Stories endure. A story — with characters, a narrative arch, a deeper meaning — does much more than just inform, it also makes you feel part of the story. ​The primary goal of the Narrative Journalism Foundation is to stimulate the use of narrative journalism, also known as narrative non-fiction, in the Dutch media. This includes journalistic productions for daily, weekly and monthly print media, as well as books, radio, internet and television. During this series of Livecasts we’ll talk with the creators of impactful journalistic productions from all over the world. We’ll discuss how they have used narrative techniques successfully, without losing their journalistic integrity.

Most science journalists dream of a story, such as the story about Henrietta Lacks, that in 2017 was made into an Emmy Nominated HBO film starring Oprah Winfrey…

Bestselling author Rebecca Skloot spent more than ten years doggedly uncovering the truth about the life, death, and ultimate “immortality” of a poor Black tobacco farmer named Henrietta Lacks. Her phenomenal book The Immortal Life of Henrietta Lacks has sold nearly 3 million copies to date. Part detective story, part scientific odyssey, and part family saga, The Immortal Life raises haunting yet urgent questions about race, class, autonomy, and bioethics in America.
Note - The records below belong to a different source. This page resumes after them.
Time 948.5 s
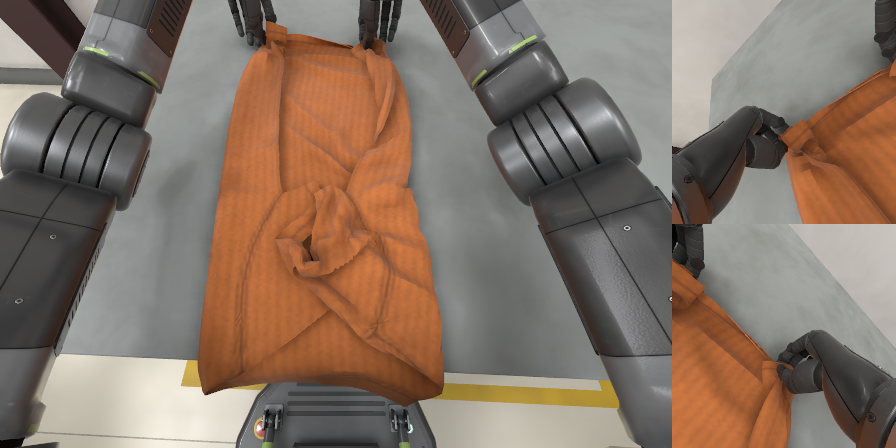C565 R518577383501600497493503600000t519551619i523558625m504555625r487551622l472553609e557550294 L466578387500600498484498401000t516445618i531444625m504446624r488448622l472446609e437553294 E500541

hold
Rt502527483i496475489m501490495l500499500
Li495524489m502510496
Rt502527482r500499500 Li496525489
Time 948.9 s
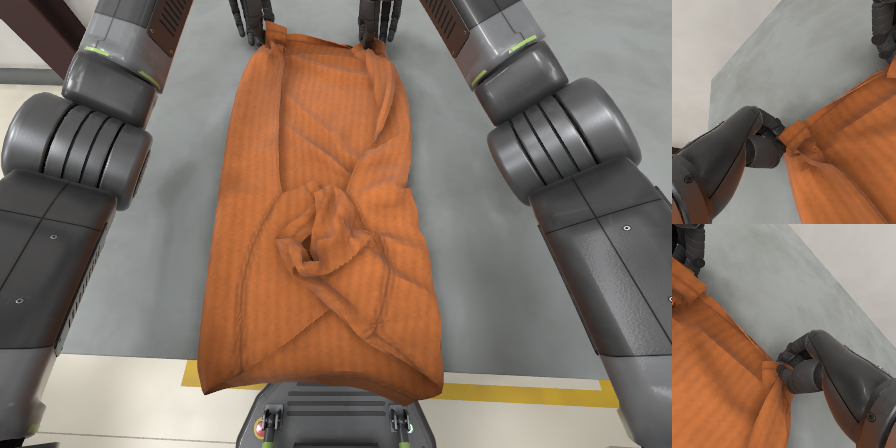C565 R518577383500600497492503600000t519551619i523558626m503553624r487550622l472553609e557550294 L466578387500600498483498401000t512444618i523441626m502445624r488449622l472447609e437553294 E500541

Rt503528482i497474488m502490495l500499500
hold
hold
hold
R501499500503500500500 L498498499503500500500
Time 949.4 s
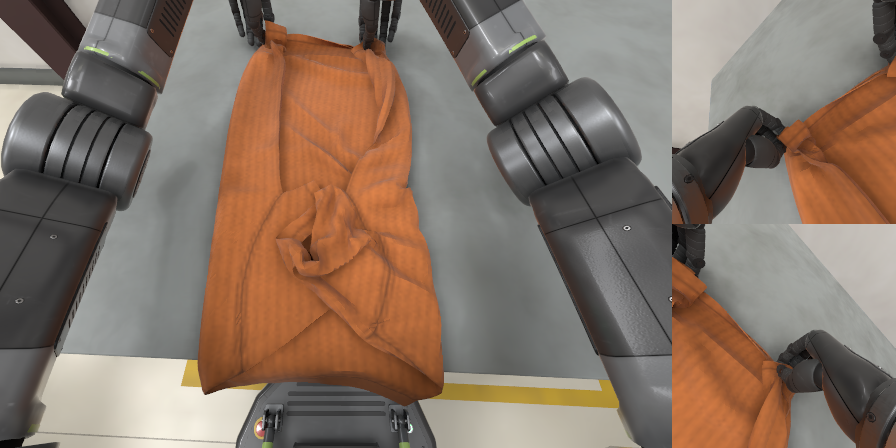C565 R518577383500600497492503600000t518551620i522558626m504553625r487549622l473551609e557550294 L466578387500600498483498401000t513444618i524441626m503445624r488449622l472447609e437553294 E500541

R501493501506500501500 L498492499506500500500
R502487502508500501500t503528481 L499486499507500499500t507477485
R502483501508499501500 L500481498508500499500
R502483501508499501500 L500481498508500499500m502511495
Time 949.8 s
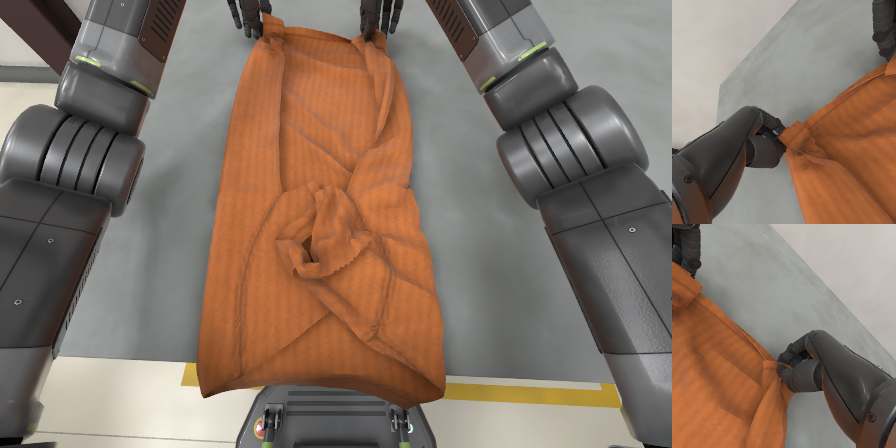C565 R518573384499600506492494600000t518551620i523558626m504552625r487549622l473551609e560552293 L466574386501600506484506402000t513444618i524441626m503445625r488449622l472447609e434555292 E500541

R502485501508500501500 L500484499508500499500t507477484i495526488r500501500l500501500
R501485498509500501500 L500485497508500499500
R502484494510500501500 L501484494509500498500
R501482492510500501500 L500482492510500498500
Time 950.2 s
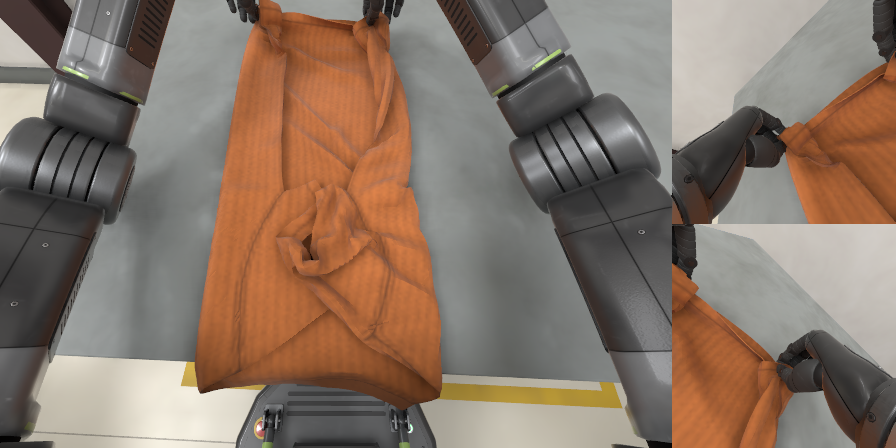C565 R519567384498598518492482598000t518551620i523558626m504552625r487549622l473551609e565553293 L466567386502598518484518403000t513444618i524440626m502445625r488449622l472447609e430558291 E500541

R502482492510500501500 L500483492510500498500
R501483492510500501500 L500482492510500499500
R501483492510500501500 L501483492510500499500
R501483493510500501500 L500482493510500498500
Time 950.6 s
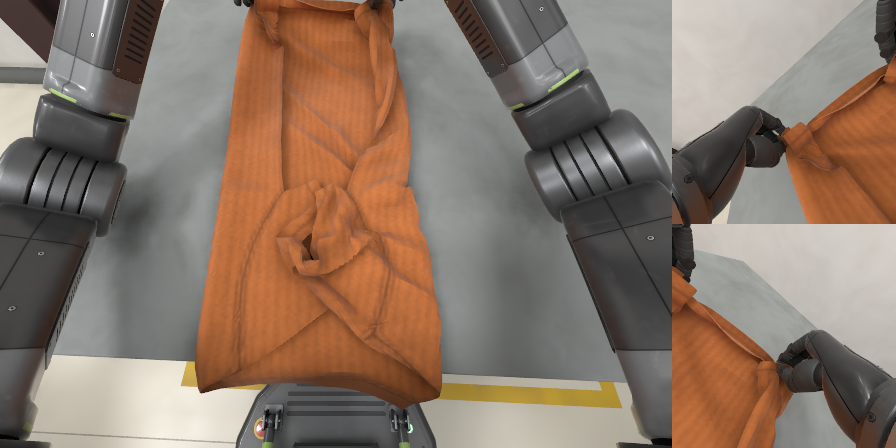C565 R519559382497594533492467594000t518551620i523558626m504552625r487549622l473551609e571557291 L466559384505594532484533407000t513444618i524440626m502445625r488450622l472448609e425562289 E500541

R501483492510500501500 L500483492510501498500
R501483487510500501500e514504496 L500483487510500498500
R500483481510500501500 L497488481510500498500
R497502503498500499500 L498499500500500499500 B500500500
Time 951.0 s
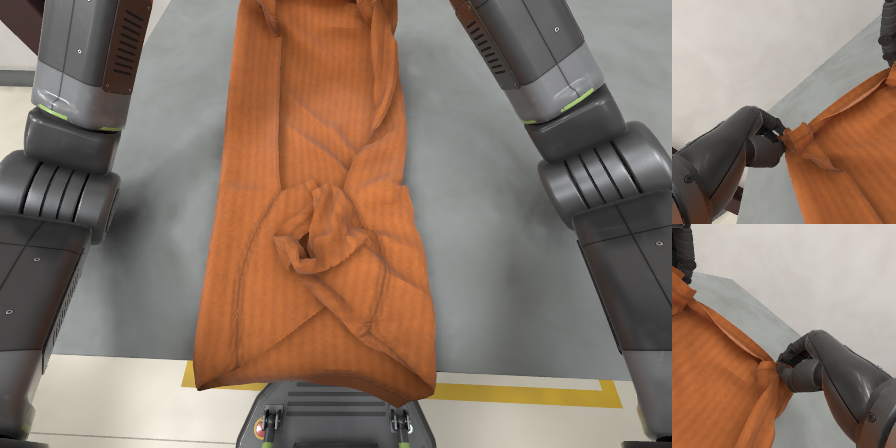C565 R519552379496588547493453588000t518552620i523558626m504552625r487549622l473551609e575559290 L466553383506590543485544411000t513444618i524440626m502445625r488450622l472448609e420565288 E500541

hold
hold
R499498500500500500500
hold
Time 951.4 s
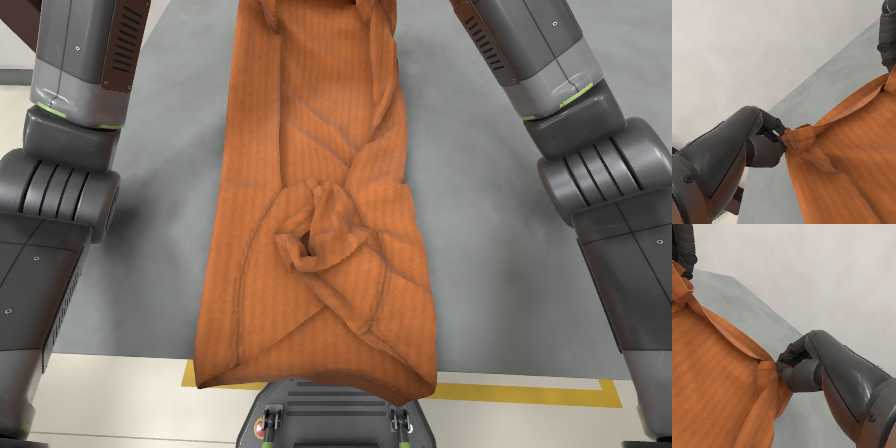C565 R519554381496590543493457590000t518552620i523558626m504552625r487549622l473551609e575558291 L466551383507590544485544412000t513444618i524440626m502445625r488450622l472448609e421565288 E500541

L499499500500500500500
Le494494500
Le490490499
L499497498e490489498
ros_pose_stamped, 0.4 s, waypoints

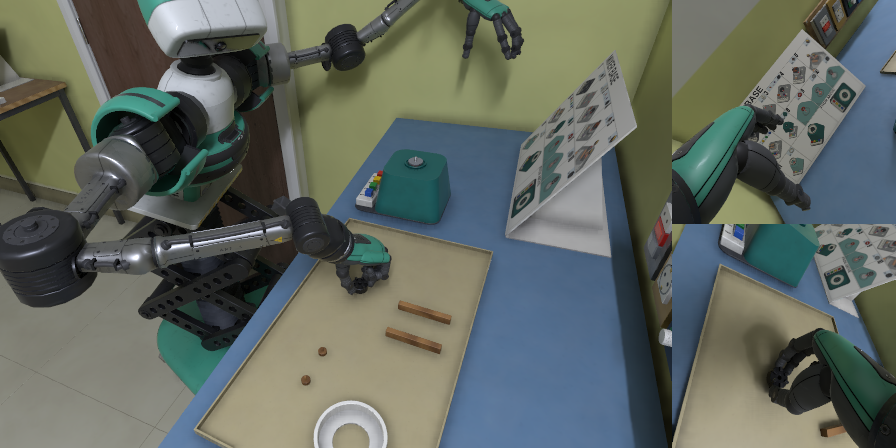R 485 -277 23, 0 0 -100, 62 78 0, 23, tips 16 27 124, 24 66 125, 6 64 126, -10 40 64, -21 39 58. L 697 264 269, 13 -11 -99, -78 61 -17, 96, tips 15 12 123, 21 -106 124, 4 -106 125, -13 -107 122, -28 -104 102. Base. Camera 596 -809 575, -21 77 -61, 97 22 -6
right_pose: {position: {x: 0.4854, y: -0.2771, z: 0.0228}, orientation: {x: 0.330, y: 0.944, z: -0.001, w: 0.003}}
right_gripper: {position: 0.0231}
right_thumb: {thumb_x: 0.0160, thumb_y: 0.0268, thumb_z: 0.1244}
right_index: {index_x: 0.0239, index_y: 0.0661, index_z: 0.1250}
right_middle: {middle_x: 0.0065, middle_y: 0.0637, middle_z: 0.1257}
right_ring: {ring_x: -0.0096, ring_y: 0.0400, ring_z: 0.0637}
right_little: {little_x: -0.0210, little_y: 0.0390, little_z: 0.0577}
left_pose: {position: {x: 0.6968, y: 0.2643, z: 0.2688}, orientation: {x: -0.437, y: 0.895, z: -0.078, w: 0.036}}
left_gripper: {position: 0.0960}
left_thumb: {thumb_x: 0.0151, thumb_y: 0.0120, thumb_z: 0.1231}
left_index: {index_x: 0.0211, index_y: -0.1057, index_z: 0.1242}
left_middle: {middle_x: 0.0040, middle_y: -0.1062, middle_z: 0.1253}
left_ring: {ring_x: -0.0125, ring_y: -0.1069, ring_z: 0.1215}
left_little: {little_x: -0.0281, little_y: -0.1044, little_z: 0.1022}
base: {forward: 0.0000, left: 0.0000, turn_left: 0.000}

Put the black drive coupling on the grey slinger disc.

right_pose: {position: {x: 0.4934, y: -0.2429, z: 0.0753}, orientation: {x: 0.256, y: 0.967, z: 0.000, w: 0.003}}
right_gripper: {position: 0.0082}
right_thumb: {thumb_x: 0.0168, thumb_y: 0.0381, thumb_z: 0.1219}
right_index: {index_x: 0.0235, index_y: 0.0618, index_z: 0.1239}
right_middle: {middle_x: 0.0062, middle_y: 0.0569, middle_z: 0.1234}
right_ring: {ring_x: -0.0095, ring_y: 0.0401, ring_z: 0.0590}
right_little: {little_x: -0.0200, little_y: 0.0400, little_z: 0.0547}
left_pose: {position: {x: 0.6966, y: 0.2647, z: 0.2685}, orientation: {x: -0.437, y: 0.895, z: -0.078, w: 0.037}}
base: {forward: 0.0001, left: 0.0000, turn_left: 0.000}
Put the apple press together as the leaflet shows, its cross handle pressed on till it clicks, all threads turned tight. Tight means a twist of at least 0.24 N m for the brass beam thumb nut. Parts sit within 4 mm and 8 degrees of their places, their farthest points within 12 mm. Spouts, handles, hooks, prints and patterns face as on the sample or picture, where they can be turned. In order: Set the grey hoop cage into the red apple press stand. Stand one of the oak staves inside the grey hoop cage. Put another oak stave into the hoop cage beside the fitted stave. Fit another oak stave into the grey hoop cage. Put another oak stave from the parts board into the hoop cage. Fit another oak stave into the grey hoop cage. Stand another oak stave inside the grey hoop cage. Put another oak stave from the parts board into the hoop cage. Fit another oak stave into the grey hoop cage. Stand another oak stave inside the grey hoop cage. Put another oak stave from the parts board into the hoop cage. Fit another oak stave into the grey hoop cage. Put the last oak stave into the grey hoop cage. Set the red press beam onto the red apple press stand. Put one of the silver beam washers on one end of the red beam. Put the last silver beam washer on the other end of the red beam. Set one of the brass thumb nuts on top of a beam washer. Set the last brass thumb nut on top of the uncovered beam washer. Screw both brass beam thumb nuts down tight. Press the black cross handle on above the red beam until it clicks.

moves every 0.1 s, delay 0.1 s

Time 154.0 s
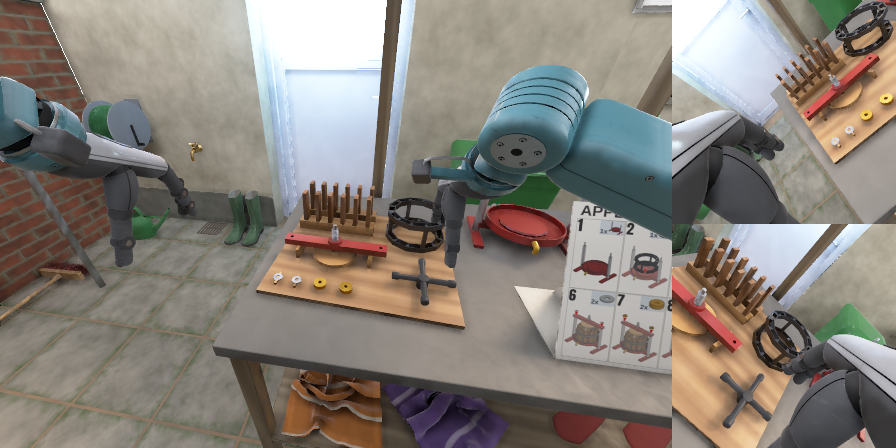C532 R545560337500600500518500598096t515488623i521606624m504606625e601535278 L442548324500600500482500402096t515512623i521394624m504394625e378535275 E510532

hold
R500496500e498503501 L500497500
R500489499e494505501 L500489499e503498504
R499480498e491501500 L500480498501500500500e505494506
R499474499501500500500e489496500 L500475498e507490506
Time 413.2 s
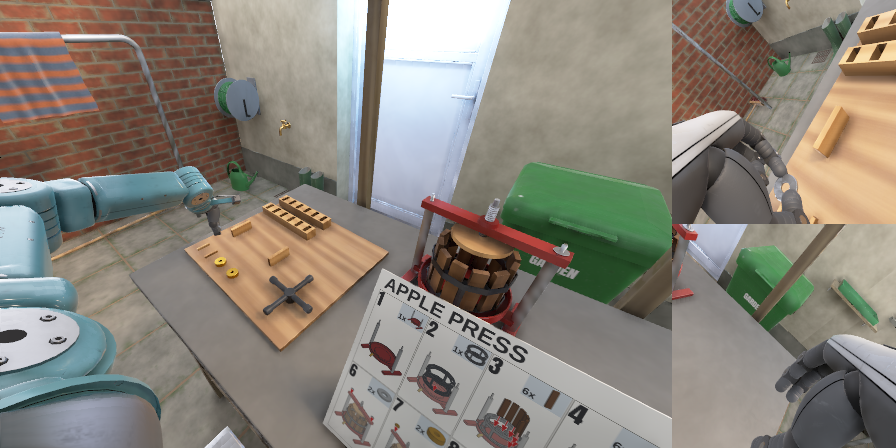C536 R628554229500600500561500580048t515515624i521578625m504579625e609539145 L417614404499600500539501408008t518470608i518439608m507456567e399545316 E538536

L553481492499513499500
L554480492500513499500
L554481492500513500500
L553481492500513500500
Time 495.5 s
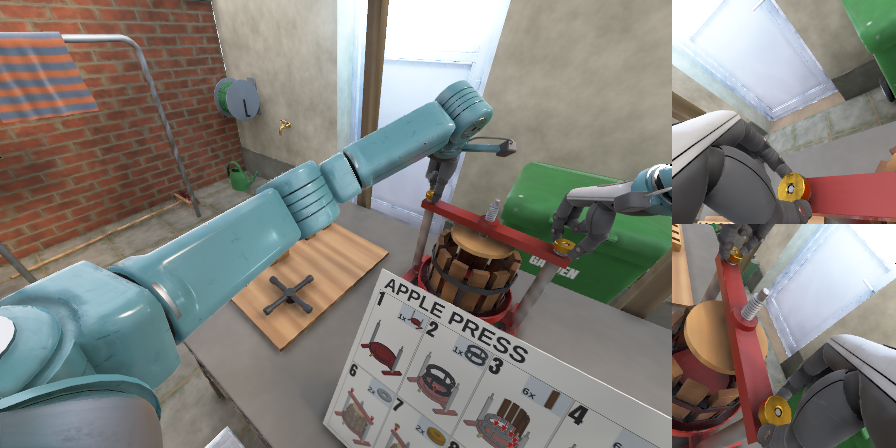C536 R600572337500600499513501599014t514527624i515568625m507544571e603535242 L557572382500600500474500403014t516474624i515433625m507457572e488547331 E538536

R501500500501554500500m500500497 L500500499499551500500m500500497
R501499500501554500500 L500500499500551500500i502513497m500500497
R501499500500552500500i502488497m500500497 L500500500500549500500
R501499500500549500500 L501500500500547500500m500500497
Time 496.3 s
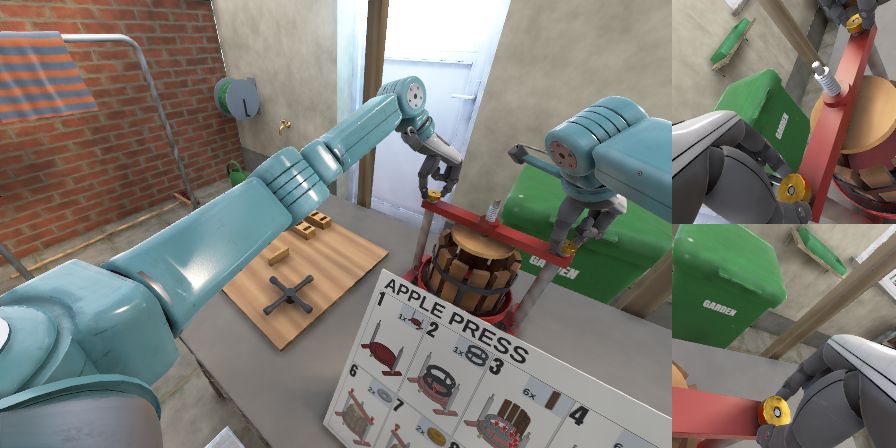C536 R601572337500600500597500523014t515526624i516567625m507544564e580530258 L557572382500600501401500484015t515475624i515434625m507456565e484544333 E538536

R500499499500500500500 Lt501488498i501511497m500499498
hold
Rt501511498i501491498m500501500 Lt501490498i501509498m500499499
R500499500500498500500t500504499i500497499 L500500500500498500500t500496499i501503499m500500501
In The Immortal Life, Skloot tells the story of a young Black woman who died of cervical cancer in 1951—and left behind an inexplicably immortal line of cells known as HeLa. Henrietta’s cells—harvested without her knowledge or consent—contributed to scientific advancements as varied as the polio vaccine, treatments for cancers and viruses, in-vitro fertilization, and the impact of space travel on human cells. The Immortal Life is also the story of Henrietta’s descendants, the Lacks family, some of whom were used in research without their consent and none of whom have ever benefited from the commercialization of HeLa cells, even though those cells have helped biotech companies make millions of dollars. It was only in August 2020, the centennial celebration of Henrietta’s birth, when that began to change. It was at that time that organizations that utilize the HeLa cells made the first historic gifts to the Henrietta Lacks Foundation

Rebecca Skloot has a BS in biological sciences and a MFA in creative nonfiction. She has taught creative writing and science journalism at the University of Memphis, the University of Pittsburgh, and New York University. She is the founder and president of the Henrietta Lacks Foundation, which strives to provide financial assistance to needy individuals who have made important contributions to scientific research without their knowledge or consent.

In this livecast, organized in collaboration with the Association for Science Journalism and Communication Netherlands (VWN), we talk with Dutch science journalist/writer Job de Vrieze and Rebecca Skloot about the process of making The Immortal Life of Henrietta Lacks and how to apply narrative techniques in science writing.